8Florence Price (1887-1953)
Composer est un combat pour Florence Price, qui, en plus d’être une femme, doit faire face à de multiples obstacles en raison de sa couleur de peau. Qu’à cela ne tienne : outre de nombreux negro spirituals qui la rendront célèbre auprès, notamment, de Leontyne Price, elle écrit pour le piano des pièces de genre dans lesquelles on perçoit l’influence du jazz naissant, deux concertos pour violon aussi poétiques qu’humoristiques, et surtout quatre symphonies qui illustrent son écriture vive, enlevée, qui n’a pas peur des emprunts au folklore.

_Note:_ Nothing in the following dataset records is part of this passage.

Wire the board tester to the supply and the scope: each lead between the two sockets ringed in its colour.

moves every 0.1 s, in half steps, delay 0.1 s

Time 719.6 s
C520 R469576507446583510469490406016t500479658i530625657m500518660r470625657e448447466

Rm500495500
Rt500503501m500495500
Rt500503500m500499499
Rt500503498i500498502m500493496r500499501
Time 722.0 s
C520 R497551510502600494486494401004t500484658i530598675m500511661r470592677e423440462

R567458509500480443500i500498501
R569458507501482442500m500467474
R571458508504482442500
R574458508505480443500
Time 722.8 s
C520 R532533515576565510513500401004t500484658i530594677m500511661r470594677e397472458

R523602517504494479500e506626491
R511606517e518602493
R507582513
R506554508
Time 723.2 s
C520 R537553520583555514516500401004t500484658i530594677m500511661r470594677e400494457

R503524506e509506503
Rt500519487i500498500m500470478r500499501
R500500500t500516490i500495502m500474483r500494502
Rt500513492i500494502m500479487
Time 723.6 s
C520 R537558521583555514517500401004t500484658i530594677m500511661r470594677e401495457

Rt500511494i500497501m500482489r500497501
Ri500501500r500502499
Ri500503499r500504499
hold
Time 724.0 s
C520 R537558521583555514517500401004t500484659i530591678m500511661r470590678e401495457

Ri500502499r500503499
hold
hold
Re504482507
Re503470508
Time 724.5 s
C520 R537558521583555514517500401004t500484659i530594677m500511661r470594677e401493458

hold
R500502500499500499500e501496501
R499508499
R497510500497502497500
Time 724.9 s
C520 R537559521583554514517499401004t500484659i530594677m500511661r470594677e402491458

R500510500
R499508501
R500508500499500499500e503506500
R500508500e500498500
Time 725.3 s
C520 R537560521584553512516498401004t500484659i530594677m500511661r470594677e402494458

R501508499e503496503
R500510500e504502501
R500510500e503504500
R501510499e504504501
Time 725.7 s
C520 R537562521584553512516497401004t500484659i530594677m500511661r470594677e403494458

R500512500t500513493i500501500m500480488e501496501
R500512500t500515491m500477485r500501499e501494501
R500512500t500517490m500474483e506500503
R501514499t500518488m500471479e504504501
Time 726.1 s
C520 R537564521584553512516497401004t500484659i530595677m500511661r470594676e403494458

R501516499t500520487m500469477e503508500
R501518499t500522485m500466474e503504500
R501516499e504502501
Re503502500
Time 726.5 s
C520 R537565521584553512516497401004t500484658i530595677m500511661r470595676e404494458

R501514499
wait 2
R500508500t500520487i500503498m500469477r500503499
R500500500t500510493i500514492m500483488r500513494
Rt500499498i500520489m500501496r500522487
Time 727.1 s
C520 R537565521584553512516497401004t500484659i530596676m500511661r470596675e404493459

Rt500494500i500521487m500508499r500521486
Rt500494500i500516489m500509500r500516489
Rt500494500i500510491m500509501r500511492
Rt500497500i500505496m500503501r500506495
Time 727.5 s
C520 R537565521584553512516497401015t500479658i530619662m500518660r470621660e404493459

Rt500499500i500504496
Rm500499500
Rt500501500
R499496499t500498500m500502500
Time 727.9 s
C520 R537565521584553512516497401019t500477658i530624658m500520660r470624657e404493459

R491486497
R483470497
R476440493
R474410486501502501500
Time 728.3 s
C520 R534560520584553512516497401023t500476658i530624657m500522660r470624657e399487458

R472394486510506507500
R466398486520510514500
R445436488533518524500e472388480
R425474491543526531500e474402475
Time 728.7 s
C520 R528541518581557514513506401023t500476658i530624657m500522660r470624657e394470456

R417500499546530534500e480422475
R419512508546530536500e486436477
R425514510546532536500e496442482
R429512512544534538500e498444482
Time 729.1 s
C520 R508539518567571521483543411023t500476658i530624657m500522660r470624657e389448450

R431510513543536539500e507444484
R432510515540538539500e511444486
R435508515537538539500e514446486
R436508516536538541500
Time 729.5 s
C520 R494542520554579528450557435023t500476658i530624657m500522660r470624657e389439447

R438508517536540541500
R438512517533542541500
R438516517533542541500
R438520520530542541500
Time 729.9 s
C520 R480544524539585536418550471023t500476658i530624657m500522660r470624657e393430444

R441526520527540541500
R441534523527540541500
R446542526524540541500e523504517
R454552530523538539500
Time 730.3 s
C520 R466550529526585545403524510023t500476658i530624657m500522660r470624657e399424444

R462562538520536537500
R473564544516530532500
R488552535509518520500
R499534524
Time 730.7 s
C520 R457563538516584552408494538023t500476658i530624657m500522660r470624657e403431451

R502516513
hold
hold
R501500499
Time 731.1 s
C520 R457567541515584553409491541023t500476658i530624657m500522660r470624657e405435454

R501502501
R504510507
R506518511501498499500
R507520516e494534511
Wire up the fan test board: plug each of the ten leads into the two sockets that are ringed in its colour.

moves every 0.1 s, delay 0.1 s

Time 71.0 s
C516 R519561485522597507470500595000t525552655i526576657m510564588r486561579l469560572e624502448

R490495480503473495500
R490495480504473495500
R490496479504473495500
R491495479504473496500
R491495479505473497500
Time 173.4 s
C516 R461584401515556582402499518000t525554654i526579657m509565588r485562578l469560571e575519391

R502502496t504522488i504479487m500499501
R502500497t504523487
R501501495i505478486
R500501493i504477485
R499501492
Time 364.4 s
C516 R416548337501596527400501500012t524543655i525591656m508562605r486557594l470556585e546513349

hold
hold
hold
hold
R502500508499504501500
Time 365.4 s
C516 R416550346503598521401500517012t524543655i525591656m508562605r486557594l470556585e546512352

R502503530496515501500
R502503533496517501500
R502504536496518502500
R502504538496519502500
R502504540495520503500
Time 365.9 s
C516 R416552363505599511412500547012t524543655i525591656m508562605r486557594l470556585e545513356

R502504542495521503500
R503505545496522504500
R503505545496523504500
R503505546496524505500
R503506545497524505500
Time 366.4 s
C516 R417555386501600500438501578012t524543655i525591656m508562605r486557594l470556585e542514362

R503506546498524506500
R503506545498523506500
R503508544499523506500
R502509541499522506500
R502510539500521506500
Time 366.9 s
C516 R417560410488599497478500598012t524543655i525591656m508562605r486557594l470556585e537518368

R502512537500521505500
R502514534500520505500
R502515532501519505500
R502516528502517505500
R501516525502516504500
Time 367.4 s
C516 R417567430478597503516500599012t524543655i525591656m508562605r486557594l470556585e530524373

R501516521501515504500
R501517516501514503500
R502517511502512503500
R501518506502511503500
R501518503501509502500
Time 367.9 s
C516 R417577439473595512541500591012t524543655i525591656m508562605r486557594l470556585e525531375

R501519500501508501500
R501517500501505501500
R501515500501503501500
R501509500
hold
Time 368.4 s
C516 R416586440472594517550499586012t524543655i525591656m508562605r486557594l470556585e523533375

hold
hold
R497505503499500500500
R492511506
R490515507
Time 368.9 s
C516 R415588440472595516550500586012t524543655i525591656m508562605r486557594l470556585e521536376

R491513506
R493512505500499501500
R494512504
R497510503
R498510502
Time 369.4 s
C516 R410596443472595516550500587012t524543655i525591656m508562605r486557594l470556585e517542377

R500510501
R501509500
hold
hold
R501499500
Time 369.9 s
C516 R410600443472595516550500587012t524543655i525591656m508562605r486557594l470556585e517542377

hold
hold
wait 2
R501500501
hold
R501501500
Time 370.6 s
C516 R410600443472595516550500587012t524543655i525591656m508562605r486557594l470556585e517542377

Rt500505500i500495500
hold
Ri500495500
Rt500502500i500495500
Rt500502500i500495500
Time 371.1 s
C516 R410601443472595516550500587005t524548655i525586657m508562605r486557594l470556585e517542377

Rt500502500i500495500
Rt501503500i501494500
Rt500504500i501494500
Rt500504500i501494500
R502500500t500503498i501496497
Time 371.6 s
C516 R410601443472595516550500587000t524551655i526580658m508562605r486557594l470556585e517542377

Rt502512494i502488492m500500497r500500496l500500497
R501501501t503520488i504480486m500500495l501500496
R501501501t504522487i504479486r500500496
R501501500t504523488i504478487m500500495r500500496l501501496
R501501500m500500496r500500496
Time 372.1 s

9Grażyna Bacewicz (1909-1969)
Violoniste virtuose, Bacewicz accède d’abord à la notoriété en devenant premier violon de l’Orchestre de la radio polonaise, dans les années 1930. Ce n’est que le début d’une grande carrière, en tant que musicienne, mais surtout compositrice : outre plusieurs sonates et concertos pour son instrument, elle s’attaque au piano, au quatuor à cordes et à la symphonie avec un style énergique, parfois martial. En effet, si son écriture est marquée par son admiration pour Szymanowski, elle subit aussi l’influence du réalisme soviétique qui est imposé comme canon aux artistes polonais…
10Camille Pépin (1990-)
Première femme sacrée dans la prestigieuse catégorie « compositeur » des Victoires de la Musique classique cette année, Camille Pépin est à l’honneur de l’album The Sound of Trees, sorti en mars dernier. L’occasion de redécouvrir cette compositrice qui, en dehors de ses pièces de musique de chambre rythmées, influencées par le minimalisme, s’illustre tout particulièrement dans l’écriture pour orchestre ; comme ici dans Vajrayana, pièce qui fait référence à la mystique tibétaine.